Character Relationships & Dynamics
Grace and Simon define the book’s central axis: her surgical rage is forged by his desertion and indifference, and every “accident” she engineers is a rebuttal to his belief that wealth erases responsibility. Marie’s memory gives Grace purpose and a private code, while Simon’s curated family—Janine and Bryony—offer soft targets whose luxuries become lethal. Though Grace intends to end with Simon, Harry’s intervention proves that the Artemis rot is hereditary and that power, in this world, belongs to whoever seizes it first.
Grace’s bond with Jimmy Latimer threads intimacy through the carnage: he is the one person who sees her softness, yet he ultimately chooses respectability over loyalty when Caro dies. Caro’s rivalry with Grace exposes the class anxieties Jimmy refuses to confront, and his testimony crystallizes Grace’s loneliness; love becomes just another institution that will not hold for her.

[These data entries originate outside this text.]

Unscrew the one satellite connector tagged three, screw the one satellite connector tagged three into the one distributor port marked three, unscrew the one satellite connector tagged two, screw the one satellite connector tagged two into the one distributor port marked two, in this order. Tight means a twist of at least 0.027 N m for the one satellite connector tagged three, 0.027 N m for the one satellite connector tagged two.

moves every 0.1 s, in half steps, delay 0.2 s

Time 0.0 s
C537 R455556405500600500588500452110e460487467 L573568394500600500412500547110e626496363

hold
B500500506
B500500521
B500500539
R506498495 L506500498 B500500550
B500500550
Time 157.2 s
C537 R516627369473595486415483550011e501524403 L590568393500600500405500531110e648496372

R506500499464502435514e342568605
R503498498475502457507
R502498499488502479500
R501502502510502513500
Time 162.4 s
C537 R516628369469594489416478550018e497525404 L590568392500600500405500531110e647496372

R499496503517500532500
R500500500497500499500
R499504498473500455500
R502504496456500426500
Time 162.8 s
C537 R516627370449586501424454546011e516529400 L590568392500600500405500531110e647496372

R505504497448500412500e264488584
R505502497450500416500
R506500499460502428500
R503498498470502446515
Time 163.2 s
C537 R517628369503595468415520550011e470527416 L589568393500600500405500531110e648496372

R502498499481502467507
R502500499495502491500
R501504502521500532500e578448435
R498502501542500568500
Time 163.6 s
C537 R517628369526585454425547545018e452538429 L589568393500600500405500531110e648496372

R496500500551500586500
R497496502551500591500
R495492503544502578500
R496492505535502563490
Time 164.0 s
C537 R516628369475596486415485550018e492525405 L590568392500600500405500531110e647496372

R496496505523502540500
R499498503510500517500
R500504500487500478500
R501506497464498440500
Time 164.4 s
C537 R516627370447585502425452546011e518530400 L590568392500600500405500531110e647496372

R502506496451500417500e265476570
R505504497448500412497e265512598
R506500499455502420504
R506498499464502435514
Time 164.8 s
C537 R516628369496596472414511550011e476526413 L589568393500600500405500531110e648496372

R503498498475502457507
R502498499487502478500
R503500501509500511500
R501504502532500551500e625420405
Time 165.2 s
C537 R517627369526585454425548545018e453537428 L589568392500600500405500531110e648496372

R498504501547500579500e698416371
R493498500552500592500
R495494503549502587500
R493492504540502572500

Inside prison, Kelly McIntosh flips the script on Grace’s snobbery. What begins as comic irritation hardens into a surveillance state in miniature, with Kelly selling Grace’s secrets to Harry. Their dynamic mirrors the larger novel: underestimation becomes a weapon, and the people Grace thinks least of end up tilting the board.
Across the wider Artemis clan, victims sort into types—brazen hedonists like Lee, ornamental elites like Janine and Bryony, and old-guard enablers like Jeremy and Kathleen—while outliers like Andrew complicate Grace’s otherwise ruthless calculus. On the power side, Lara emerges as the canny survivor who partners with Harry, while the Latimers represent a gentler but ultimately fragile alternative to family. Even offstage figures like Harry’s mother, Lottie Hawthorne, signal how the Artemis orbit attracts and discards, leaving children to settle the accounts.